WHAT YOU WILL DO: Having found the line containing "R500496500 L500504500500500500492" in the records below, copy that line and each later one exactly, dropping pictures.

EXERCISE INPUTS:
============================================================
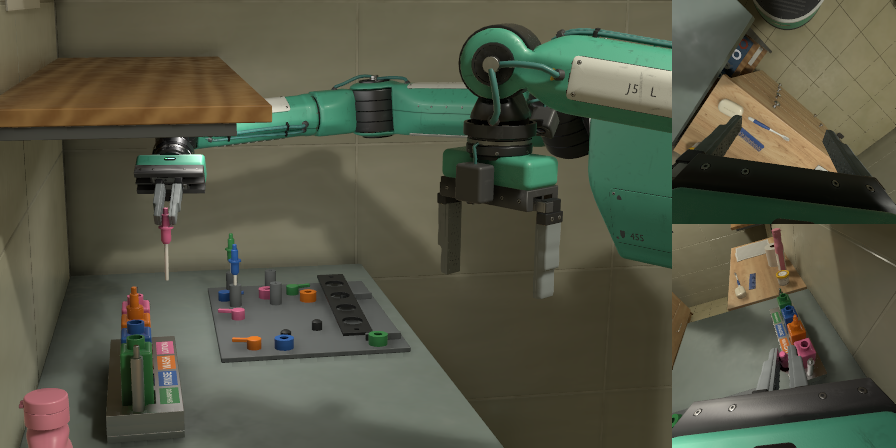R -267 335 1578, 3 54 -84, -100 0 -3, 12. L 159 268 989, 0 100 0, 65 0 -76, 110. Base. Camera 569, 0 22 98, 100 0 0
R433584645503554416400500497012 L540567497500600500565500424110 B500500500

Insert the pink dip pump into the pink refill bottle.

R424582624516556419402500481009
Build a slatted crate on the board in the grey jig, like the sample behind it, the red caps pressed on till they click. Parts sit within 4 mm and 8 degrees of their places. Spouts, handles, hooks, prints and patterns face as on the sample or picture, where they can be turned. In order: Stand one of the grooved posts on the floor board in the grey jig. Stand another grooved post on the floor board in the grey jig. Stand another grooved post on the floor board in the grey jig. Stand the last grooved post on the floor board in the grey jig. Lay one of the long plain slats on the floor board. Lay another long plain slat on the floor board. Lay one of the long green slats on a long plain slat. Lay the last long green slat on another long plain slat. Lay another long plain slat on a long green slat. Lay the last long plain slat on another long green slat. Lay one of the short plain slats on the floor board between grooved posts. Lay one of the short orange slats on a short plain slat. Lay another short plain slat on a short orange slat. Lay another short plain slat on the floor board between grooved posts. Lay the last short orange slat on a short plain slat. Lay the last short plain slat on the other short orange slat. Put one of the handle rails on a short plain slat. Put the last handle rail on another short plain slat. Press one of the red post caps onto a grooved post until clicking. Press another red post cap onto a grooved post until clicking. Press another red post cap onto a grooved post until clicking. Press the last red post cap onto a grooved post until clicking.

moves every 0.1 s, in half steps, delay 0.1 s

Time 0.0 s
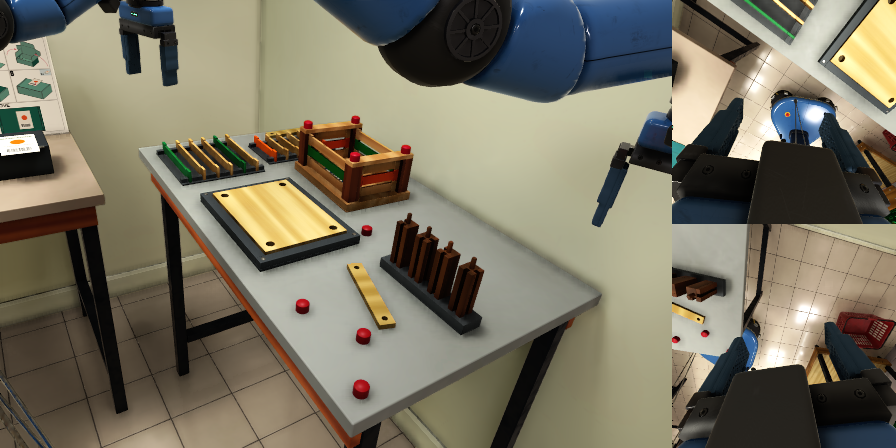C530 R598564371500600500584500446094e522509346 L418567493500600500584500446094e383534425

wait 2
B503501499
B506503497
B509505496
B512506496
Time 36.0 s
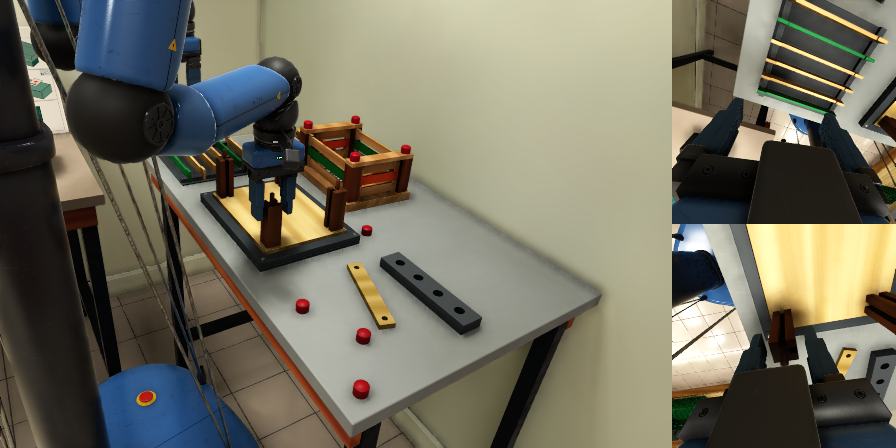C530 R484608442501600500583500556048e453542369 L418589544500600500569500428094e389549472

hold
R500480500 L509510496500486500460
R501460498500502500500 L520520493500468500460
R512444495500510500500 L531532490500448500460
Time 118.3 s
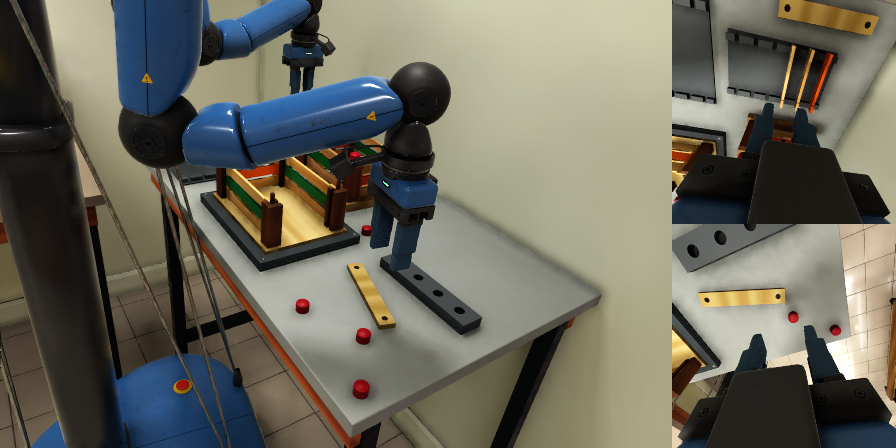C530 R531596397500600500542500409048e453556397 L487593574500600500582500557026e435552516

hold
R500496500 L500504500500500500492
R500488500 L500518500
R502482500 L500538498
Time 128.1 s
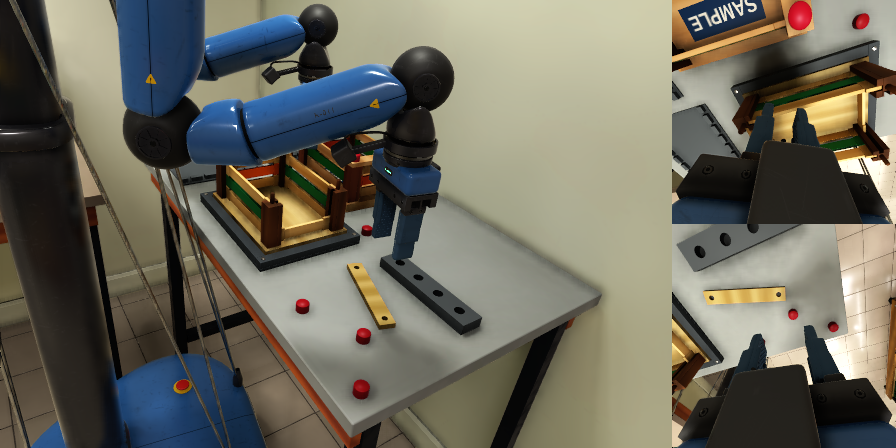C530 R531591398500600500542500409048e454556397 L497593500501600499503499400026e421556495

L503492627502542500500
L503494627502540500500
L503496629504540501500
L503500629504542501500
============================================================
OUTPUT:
R500496500 L500504500500500500492
R500488500 L500518500
R502482500 L500538498
Time 128.1 s
C530 R531591398500600500542500409048e454556397 L497593500501600499503499400026e421556495

L503492627502542500500
L503494627502540500500
L503496629504540501500
L503500629504542501500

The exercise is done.